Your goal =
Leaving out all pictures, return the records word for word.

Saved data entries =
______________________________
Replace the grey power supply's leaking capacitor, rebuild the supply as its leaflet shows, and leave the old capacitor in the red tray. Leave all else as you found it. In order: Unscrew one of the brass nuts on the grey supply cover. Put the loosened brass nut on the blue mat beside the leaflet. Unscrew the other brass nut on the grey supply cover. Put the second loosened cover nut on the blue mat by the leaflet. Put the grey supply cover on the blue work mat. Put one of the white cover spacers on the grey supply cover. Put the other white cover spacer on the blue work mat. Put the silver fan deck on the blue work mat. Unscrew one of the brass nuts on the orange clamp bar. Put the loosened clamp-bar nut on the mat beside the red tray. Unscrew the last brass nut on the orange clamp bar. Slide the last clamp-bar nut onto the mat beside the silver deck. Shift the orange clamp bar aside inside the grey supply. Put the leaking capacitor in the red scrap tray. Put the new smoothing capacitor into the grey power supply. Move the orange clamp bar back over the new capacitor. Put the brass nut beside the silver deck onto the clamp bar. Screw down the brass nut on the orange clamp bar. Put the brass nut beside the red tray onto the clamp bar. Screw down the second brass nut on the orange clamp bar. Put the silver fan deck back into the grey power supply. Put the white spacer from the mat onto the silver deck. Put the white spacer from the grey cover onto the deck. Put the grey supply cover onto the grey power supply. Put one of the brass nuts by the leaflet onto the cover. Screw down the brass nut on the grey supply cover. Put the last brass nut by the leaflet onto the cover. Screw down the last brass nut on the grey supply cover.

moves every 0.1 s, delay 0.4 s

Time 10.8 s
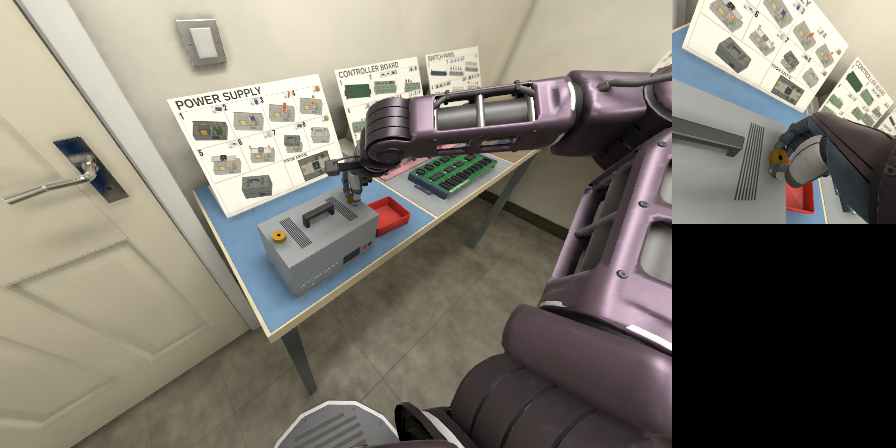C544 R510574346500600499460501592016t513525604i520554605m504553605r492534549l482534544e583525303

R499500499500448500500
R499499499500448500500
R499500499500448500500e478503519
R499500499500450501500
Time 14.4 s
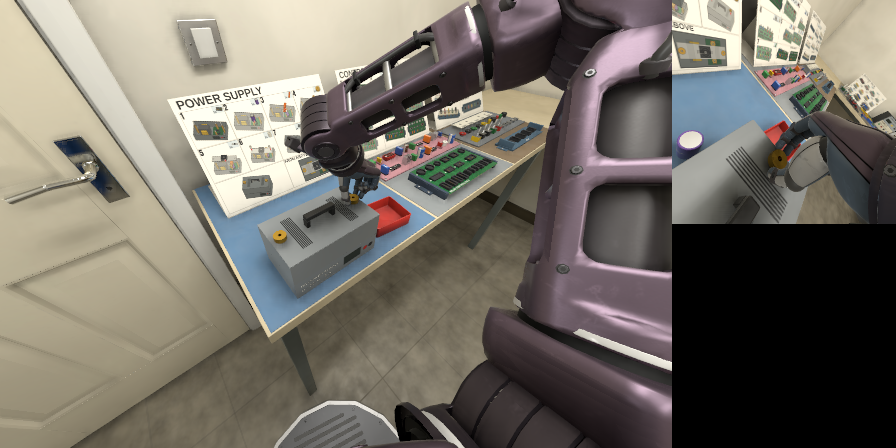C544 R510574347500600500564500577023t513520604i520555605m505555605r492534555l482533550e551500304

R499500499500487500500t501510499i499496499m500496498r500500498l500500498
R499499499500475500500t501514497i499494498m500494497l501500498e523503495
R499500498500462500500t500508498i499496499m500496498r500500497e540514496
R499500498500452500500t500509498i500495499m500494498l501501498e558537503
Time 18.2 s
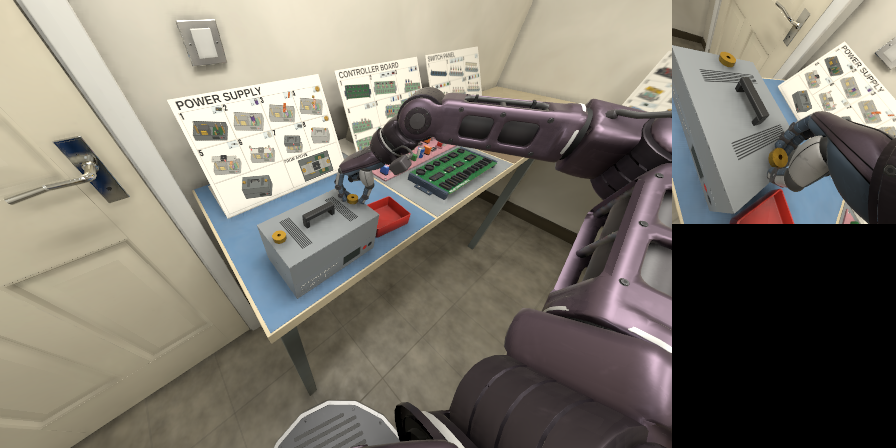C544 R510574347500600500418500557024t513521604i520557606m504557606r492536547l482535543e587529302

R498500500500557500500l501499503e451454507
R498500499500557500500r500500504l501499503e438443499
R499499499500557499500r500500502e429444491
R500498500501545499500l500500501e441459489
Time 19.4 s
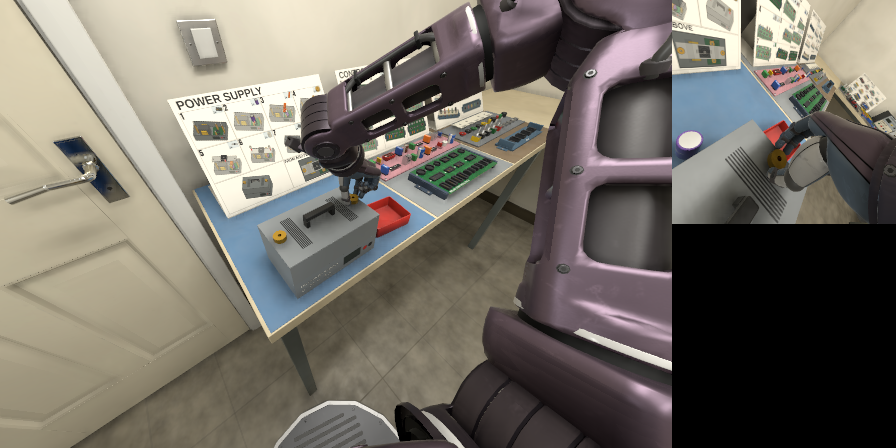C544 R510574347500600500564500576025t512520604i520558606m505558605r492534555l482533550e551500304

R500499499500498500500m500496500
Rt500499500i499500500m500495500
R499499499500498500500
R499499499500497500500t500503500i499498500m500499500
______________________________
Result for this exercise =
Replace the grey power supply's leaking capacitor, rebuild the supply as its leaflet shows, and leave the old capacitor in the red tray. Leave all else as you found it. In order: Unscrew one of the brass nuts on the grey supply cover. Put the loosened brass nut on the blue mat beside the leaflet. Unscrew the other brass nut on the grey supply cover. Put the second loosened cover nut on the blue mat by the leaflet. Put the grey supply cover on the blue work mat. Put one of the white cover spacers on the grey supply cover. Put the other white cover spacer on the blue work mat. Put the silver fan deck on the blue work mat. Unscrew one of the brass nuts on the orange clamp bar. Put the loosened clamp-bar nut on the mat beside the red tray. Unscrew the last brass nut on the orange clamp bar. Slide the last clamp-bar nut onto the mat beside the silver deck. Shift the orange clamp bar aside inside the grey supply. Put the leaking capacitor in the red scrap tray. Put the new smoothing capacitor into the grey power supply. Move the orange clamp bar back over the new capacitor. Put the brass nut beside the silver deck onto the clamp bar. Screw down the brass nut on the orange clamp bar. Put the brass nut beside the red tray onto the clamp bar. Screw down the second brass nut on the orange clamp bar. Put the silver fan deck back into the grey power supply. Put the white spacer from the mat onto the silver deck. Put the white spacer from the grey cover onto the deck. Put the grey supply cover onto the grey power supply. Put one of the brass nuts by the leaflet onto the cover. Screw down the brass nut on the grey supply cover. Put the last brass nut by the leaflet onto the cover. Screw down the last brass nut on the grey supply cover.

moves every 0.1 s, delay 0.4 s

Time 10.8 s
C544 R510574346500600499460501592016t513525604i520554605m504553605r492534549l482534544e583525303

R499500499500448500500
R499499499500448500500
R499500499500448500500e478503519
R499500499500450501500
Time 14.4 s
C544 R510574347500600500564500577023t513520604i520555605m505555605r492534555l482533550e551500304

R499500499500487500500t501510499i499496499m500496498r500500498l500500498
R499499499500475500500t501514497i499494498m500494497l501500498e523503495
R499500498500462500500t500508498i499496499m500496498r500500497e540514496
R499500498500452500500t500509498i500495499m500494498l501501498e558537503
Time 18.2 s
C544 R510574347500600500418500557024t513521604i520557606m504557606r492536547l482535543e587529302

R498500500500557500500l501499503e451454507
R498500499500557500500r500500504l501499503e438443499
R499499499500557499500r500500502e429444491
R500498500501545499500l500500501e441459489
Time 19.4 s
C544 R510574347500600500564500576025t512520604i520558606m505558605r492534555l482533550e551500304

R500499499500498500500m500496500
Rt500499500i499500500m500495500
R499499499500498500500
R499499499500497500500t500503500i499498500m500499500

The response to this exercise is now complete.